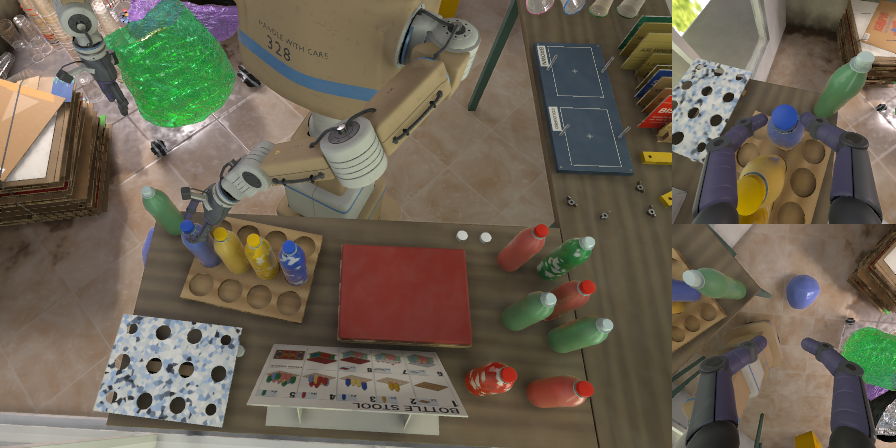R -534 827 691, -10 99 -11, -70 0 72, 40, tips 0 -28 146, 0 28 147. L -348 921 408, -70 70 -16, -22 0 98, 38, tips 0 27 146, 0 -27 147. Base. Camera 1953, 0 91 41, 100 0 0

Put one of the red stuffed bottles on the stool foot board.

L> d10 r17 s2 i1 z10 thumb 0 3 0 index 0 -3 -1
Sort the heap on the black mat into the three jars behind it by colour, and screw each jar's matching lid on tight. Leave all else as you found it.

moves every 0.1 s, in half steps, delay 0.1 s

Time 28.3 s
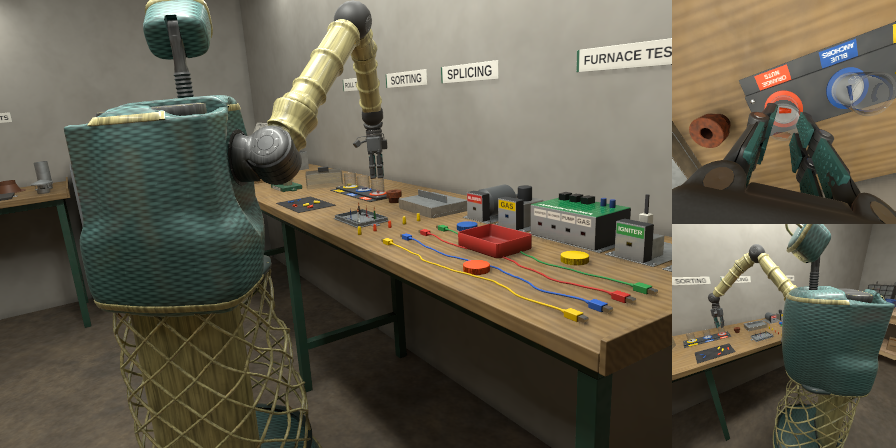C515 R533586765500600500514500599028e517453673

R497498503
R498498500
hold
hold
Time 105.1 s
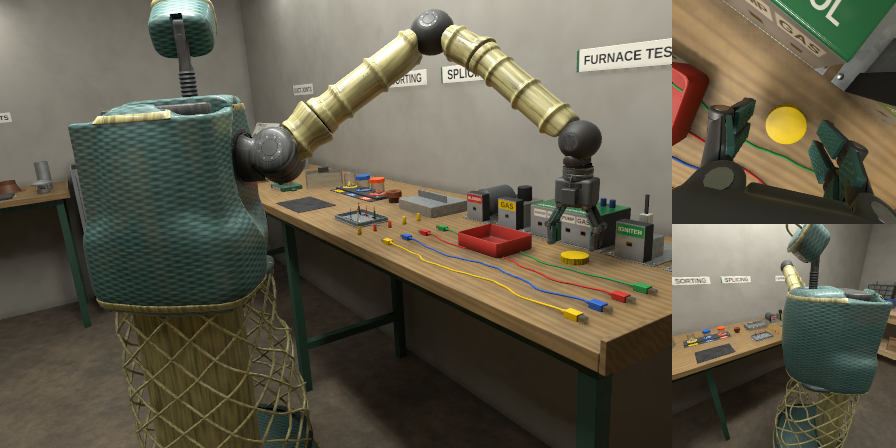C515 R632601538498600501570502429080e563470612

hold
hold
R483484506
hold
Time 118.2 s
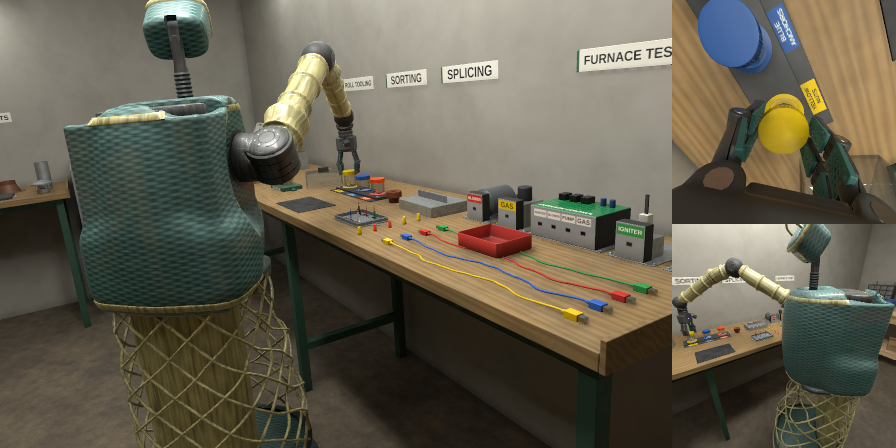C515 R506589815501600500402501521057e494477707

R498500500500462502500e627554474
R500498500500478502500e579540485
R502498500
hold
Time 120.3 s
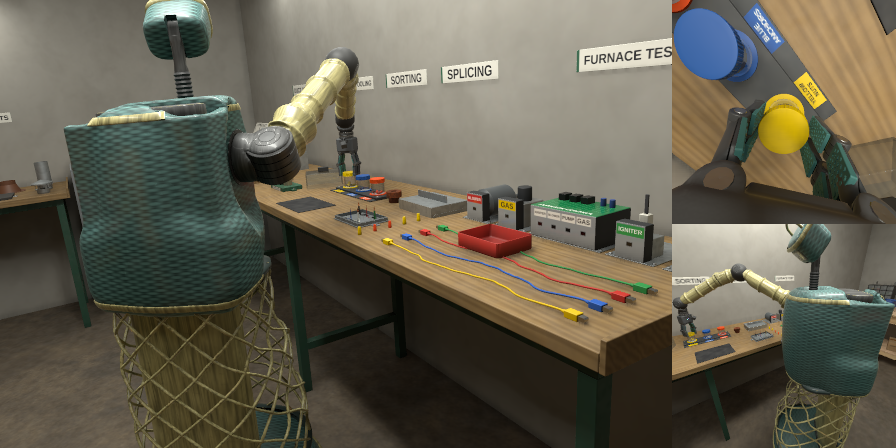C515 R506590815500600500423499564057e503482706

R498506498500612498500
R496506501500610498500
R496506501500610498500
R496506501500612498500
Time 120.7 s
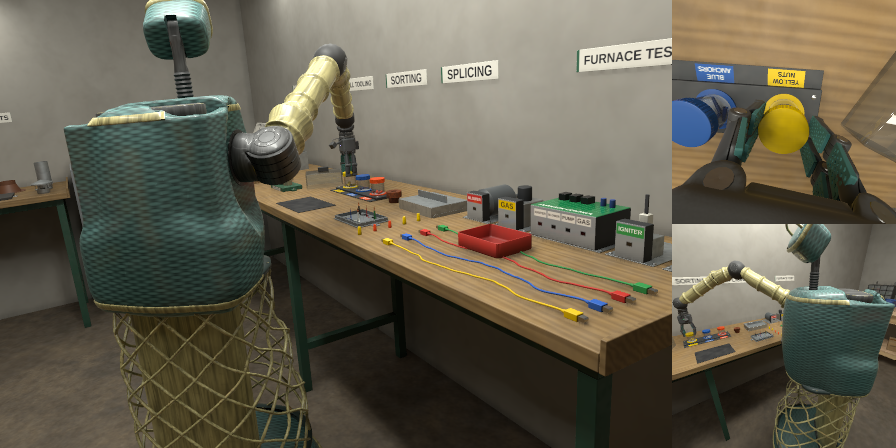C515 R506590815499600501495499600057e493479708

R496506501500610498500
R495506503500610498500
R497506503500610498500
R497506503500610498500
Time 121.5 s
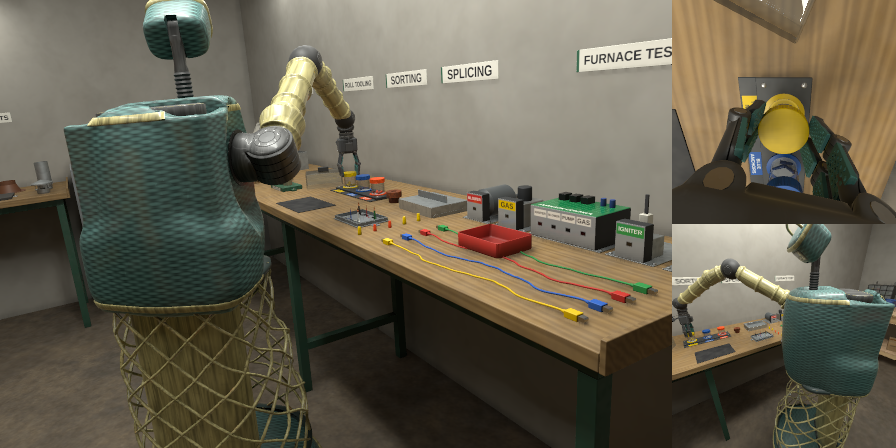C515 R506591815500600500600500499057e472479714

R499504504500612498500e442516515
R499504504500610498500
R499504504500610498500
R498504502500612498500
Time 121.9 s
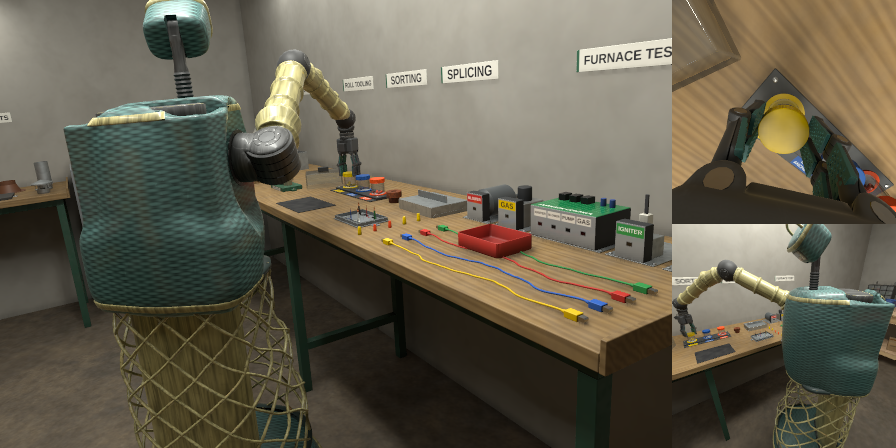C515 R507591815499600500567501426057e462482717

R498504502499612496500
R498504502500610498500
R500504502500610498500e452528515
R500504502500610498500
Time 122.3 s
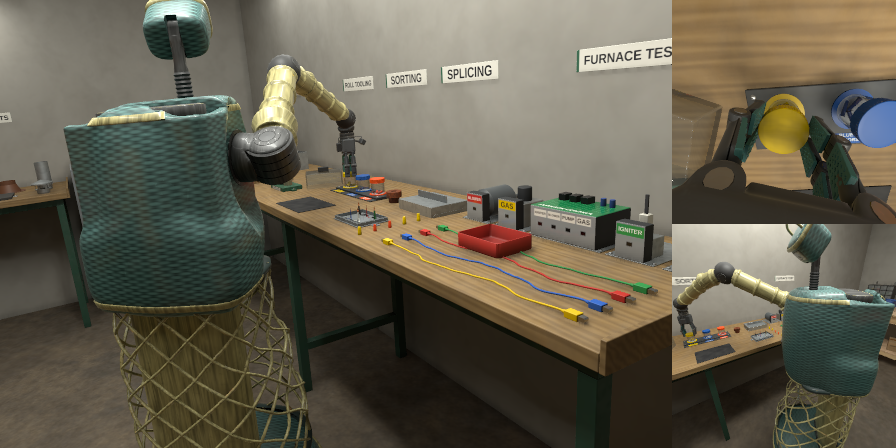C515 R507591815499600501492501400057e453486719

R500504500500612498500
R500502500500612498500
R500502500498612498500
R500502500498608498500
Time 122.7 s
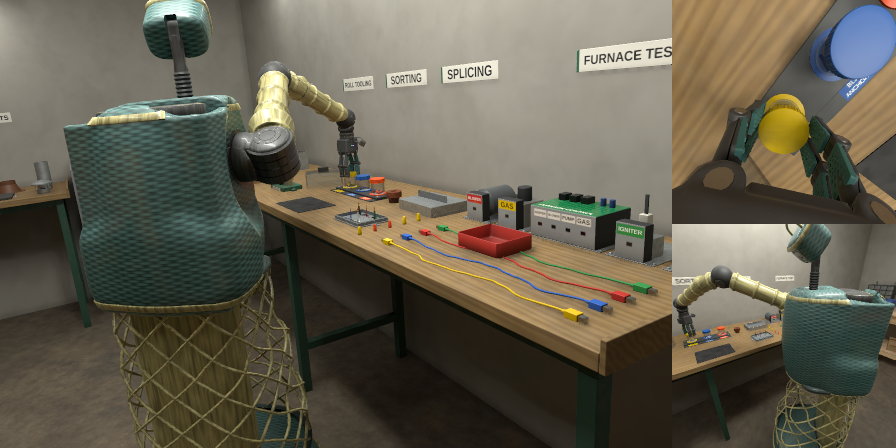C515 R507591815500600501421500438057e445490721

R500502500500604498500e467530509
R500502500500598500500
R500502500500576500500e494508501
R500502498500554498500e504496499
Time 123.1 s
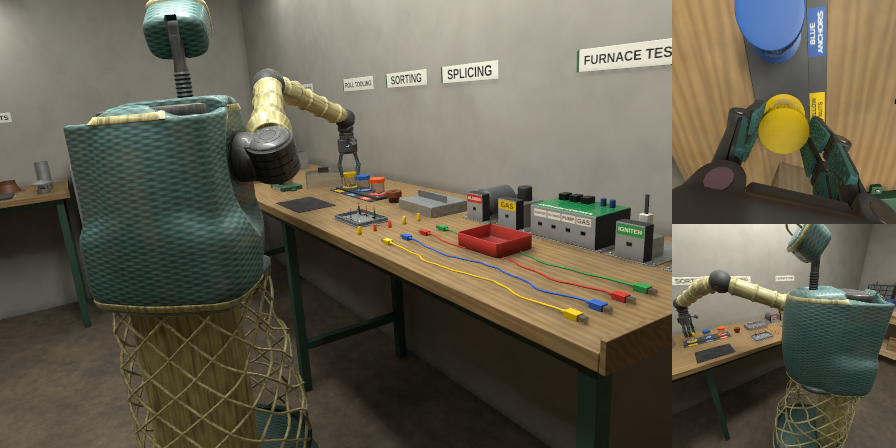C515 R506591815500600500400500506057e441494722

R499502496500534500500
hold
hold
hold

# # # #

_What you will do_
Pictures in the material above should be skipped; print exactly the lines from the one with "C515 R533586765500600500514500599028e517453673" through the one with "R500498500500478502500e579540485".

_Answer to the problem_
C515 R533586765500600500514500599028e517453673

R497498503
R498498500
hold
hold
Time 105.1 s
C515 R632601538498600501570502429080e563470612

hold
hold
R483484506
hold
Time 118.2 s
C515 R506589815501600500402501521057e494477707

R498500500500462502500e627554474
R500498500500478502500e579540485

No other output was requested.